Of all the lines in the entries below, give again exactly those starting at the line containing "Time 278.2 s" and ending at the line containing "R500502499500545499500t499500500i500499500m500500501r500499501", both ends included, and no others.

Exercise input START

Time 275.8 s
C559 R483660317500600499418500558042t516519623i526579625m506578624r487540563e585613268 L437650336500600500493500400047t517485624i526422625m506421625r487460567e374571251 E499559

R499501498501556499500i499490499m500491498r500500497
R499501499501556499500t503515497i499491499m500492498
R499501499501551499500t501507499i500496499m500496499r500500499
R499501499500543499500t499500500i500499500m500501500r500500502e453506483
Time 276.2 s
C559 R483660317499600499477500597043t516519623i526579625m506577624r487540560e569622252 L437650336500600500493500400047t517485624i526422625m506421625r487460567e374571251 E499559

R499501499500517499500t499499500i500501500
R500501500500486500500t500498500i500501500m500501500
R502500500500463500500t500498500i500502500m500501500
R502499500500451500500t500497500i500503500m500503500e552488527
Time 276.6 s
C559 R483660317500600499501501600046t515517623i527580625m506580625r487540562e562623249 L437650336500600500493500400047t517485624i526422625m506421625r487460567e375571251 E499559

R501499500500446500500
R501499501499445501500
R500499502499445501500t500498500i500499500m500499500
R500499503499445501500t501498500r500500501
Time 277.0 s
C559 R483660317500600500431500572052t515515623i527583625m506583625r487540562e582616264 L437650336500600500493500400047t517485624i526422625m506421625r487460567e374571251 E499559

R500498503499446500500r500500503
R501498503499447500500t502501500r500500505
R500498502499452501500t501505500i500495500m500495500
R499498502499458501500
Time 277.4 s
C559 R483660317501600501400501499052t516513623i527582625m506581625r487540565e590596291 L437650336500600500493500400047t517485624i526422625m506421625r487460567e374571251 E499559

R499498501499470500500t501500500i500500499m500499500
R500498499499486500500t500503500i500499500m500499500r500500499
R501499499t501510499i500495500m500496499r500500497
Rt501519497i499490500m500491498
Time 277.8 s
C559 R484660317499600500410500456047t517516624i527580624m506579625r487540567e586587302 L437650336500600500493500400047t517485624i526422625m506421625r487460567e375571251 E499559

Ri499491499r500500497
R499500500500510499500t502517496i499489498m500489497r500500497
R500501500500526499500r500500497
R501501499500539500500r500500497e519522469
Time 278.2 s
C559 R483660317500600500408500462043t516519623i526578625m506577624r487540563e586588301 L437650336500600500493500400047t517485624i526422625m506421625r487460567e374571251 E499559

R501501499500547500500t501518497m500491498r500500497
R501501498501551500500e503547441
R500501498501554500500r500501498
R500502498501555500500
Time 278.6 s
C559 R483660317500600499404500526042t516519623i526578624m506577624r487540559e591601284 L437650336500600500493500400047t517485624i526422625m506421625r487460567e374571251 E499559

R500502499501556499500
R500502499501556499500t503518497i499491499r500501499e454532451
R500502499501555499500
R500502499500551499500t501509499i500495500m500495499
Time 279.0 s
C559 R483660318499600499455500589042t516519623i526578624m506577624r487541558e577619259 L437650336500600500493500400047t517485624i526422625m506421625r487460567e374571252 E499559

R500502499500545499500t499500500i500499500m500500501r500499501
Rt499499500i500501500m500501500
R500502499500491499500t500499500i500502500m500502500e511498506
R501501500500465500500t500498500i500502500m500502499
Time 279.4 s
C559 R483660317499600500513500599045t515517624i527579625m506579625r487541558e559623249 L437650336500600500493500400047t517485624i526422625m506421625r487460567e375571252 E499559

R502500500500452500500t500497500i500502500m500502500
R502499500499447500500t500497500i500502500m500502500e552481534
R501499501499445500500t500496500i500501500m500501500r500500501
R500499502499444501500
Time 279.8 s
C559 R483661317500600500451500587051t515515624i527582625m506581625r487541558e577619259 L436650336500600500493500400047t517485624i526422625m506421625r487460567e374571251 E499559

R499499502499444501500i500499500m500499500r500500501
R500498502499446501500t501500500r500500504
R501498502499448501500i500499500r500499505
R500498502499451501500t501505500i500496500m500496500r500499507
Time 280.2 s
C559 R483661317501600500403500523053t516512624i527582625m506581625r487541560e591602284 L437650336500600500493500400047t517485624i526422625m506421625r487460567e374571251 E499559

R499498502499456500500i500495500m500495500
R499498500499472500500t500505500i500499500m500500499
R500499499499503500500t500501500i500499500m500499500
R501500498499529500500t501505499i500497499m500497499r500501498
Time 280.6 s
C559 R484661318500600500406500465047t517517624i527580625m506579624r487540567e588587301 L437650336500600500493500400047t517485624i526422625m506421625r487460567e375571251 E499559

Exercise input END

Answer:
Time 278.2 s
C559 R483660317500600500408500462043t516519623i526578625m506577624r487540563e586588301 L437650336500600500493500400047t517485624i526422625m506421625r487460567e374571251 E499559

R501501499500547500500t501518497m500491498r500500497
R501501498501551500500e503547441
R500501498501554500500r500501498
R500502498501555500500
Time 278.6 s
C559 R483660317500600499404500526042t516519623i526578624m506577624r487540559e591601284 L437650336500600500493500400047t517485624i526422625m506421625r487460567e374571251 E499559

R500502499501556499500
R500502499501556499500t503518497i499491499r500501499e454532451
R500502499501555499500
R500502499500551499500t501509499i500495500m500495499
Time 279.0 s
C559 R483660318499600499455500589042t516519623i526578624m506577624r487541558e577619259 L437650336500600500493500400047t517485624i526422625m506421625r487460567e374571252 E499559

R500502499500545499500t499500500i500499500m500500501r500499501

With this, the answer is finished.